À primeira vista, essas limitações romanas parecem paradoxais: a fé não professa que Deus mesmo age "sobrenaturalmente" nos sacramentos? E no principal deles, a Eucaristia, transformando o pão e o vinho no corpo e sangue de Cristo? Certamente, mas a fé não é irracional nem contrária à verdade.

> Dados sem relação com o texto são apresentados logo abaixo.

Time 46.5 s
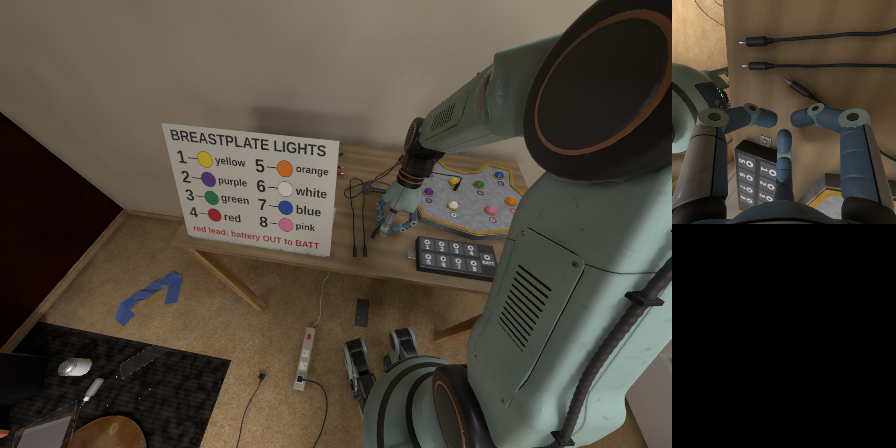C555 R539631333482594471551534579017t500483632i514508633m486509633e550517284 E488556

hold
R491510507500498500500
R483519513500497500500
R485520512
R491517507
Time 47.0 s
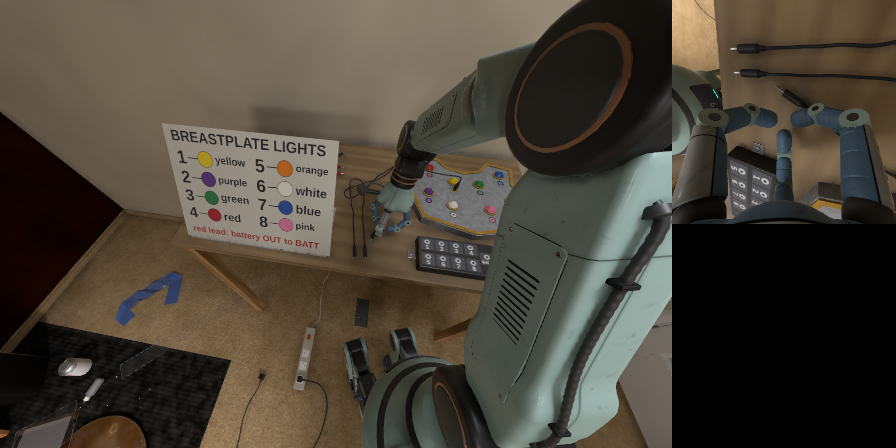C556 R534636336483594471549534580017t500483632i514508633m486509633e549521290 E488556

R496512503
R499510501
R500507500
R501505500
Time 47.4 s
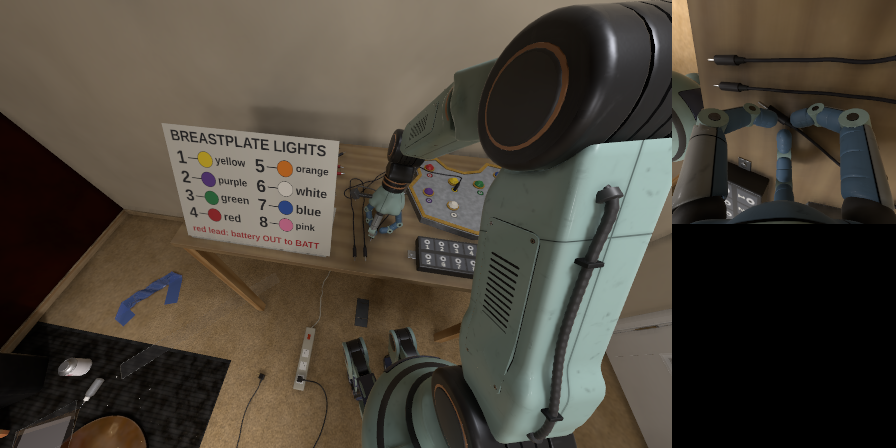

Por isso, a Igreja estabelece critérios que servem para julgar os fenômenos místicos.
Em maio de 2024, o Dicastério para a Doutrina da Fé (DDF) do Vaticano divulgou as "Normas para proceder no discernimento de presumidos fenômenos sobrenaturais", que trazem várias novidades, entre elas a de não se pronunciar formalmente sobre a "sobrenaturalidade" (ou veracidade) dos fenômenos.
Debates intermináveis, bispos superados pela piedade popular antes de tomar uma decisão… e, principalmente, o risco de "encaixotar" o Espírito Santo em categorias. O Vaticano prefere níveis, seis categorias de fenômenos, do "nada se opõe" à "declaração de não-sobrenaturalidade".
Prudência da Igreja
Assim, a Igreja escolhe a demonstração pelo contrário, sendo definitiva apenas quanto à falsidade dos fenômenos, "quando se verificam sinais objetivos e claramente indicativos de manipulação à base do fenômeno, como por exemplo quando um presumido vidente declara ter mentido, ou quando as provas indicam que o sangue de um crucifixo pertence ao presumido vidente etc.".

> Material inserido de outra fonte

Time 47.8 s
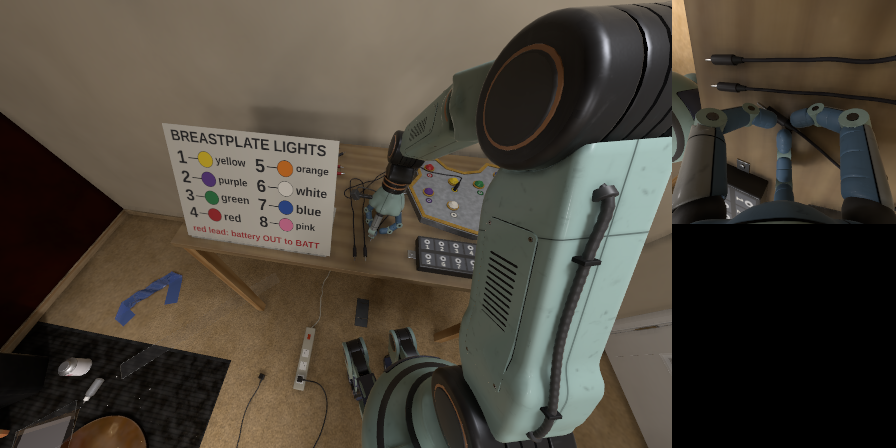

Da mesma maneira que é racional crer, mesmo que a razão ceda lugar à fé para afirmá-lo, um fenômeno sobrenatural não pode ser contrário às leis da razão, mas permanece inexplicável, no estado atual do conhecimento. "A graça não anula a natureza", diria São Tomás de Aquino. Essa é também a regra para o reconhecimento dos milagres, como em Lourdes, onde a Igreja reconheceu oficialmente apenas 71.
Essa prudência se explica. Em um artigo de opinião no jornal francês Le Monde, o mesmo autor do livro, Jean de Saint-Chéron, observa justamente que "considerando o número de falsificadores e simuladores que tentaram exercer sua influência sobre almas em busca de esperança ao longo da história, a Igreja faz bem em ser cautelosa".

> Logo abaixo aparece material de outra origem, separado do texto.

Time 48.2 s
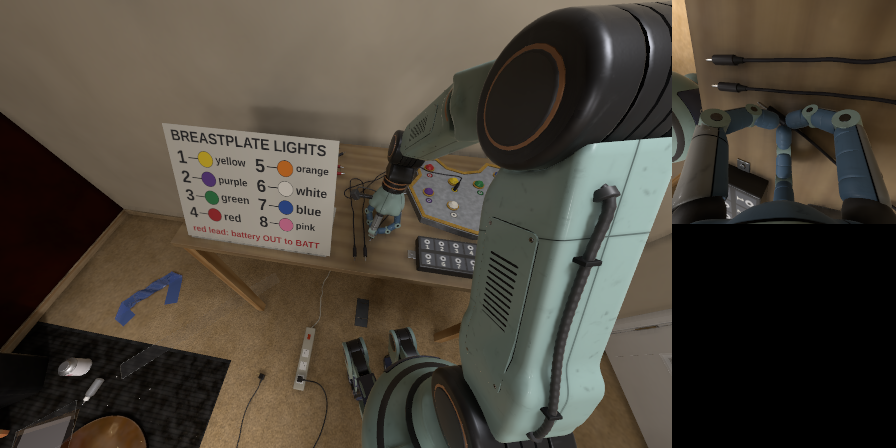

Os fenômenos sobrenaturais podem ser uma ajuda
A Igreja nunca exigiu que os fiéis aderissem a algo além de Cristo, "plenitude pessoal da Revelação", como afirma o Vaticano II. Bento XVI explica assim, em sua exortação Verbum Domini, a partir de suas declarações sobre Fátima (A Mensagem de Fátima), que os fenômenos sobrenaturais são "uma ajuda, que é oferecida, mas da qual não é obrigatório fazer uso. Em todo o caso, deve tratar-se de um alimento para a fé, a esperança e a caridade, que são o caminho permanente da salvação para todos.”
Ao afirmar isso e ao ser cautelosa quanto aos fenômenos sobrenaturais, a hierarquia católica está tentando, na verdade, equilibrar duas exigências ligadas à sua natureza, lembrada no início do artigo. A Igreja tem a magnífica missão, especialmente em um mundo materialista, de afirmar, a tempo e a contragosto, que o Invisível é uma realidade muito mais real e muito mais necessária do que o visível. Mas, ao proclamar a Encarnação do Verbo, a fé também lembra que o mundo como ele é, ou não é, é amado por Deus, que escolheu se revelar a todos. Muitas vezes, por meio de uma via paradoxal de pecadores e fraqueza, a matéria-prima da Igreja. Os fenômenos sobrenaturais estão no coração dessa tensão, que não deve tirar o cristão da natureza, mas permitir-lhe acolher a graça através dela.